Development of a High Fidelity Vehicle Energy Assessment Simulation and Implementation in the GT-Drive Framework
|Principal Investigators:||Dennis Assanis, Aris Babajimopoulos, Zoran Filipi, Dohoy Jung, Huei Peng, University of Michigan|
|Student:||Abhishek Bhat, Srinath Gopinath, Kyung Hyun Kwak, Ann Marie Lewis, Vijai Manikandan, University of Michigan|
|Government:||Denise Rizzo, Mike Pozolo, Carl Johnson, Paul Maguire, Rob Berlin, U.S. Army TARDEC|
TARDEC’S CASSI group was engaged in the assessment of technology options for improving vehicle fuel economy of tactical vehicles under the Fuel Efficiency Demonstrator (FED) Project. More specifically, the M1114 High Mobility Multipurpose Wheeled Vehicle of at least 18,000 lbs gross vehicle weight (GVW) was to be used as a baseline for developing concepts. GT-Drive was selected as the framework for performing vehicle fuel economy evaluations. While this commercially-available software provided several default models for modeling engines, transmissions, drivers, electrical accessories, power management strategies, etc., the prediction fidelity did not satisfy TARDEC needs. The ability of GT-Drive to be interfaced with MATLAB-Simulink enabled this project team to port more sophisticated models into the simulation environment.
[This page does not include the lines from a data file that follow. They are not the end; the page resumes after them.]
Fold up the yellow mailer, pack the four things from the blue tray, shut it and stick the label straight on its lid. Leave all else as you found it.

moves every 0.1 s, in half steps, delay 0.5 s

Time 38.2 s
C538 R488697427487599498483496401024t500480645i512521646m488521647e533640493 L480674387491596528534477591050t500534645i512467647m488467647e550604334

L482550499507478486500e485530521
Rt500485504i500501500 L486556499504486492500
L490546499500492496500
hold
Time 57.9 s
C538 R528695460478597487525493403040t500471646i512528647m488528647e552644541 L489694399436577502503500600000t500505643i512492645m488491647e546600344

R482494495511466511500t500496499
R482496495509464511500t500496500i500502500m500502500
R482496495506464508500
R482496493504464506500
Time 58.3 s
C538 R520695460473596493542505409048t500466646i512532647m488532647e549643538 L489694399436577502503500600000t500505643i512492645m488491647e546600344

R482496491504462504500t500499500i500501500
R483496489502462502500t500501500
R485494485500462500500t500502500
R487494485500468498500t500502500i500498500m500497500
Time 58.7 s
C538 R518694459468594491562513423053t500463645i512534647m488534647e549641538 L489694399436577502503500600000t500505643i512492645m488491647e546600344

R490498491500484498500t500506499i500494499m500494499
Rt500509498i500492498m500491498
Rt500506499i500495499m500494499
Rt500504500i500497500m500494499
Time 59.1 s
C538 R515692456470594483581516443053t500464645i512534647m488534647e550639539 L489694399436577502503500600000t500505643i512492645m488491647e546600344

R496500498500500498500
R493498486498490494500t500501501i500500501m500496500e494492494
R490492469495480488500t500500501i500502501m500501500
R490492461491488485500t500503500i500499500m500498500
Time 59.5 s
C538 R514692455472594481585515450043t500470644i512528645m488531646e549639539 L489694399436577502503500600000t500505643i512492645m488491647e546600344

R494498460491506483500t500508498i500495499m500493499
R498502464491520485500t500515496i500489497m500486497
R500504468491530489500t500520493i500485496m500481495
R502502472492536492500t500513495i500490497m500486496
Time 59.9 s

This allowed us to build on the experience developed in the ARC where high-fidelity models of numerous powertrain configurations (conventional and hybrid) have been built in the home-grown, VESIM platform in SIMULINK.
The following higher-fidelity vehicle energy assessment simulation areas were enhanced in the GT-Drive framework:
- Development of engine brake performance and fuel economy maps for advanced engine configurations
- Development of advanced transmission models and associated control strategies
- Development of hybrid electric system components and systems
- Development of advanced power management/control strategies
The above models were developed and subsequently tightly coupled with the GT-Drive environment using SIMULINK. All models were provided to TARDEC in an open, editable format.
As a result of the above enhancements, the GT-Drive framework is capable of simulating fuel economy and performance in a realistic manner, taking into account transient behavior and control system characteristics. It also simulates a large number of pre-defined configurations (conventional, parallel hybrid, etc.). The use of forward-looking model architectures provides the framework with a “real-world” causality ideal for control system analysis and design. Because of its accurate dynamic component models, the enhanced GT-Drive framework is directly implementable in both Hardware-In-the Loop laboratory and vehicle settings. This ability enables the framework to be transported from the virtual world of component modeling and simulation to the physical controller design for a practical vehicle.
This modeling and simulation framework has been transferred to TARDEC-CASSI and was used in the FED project.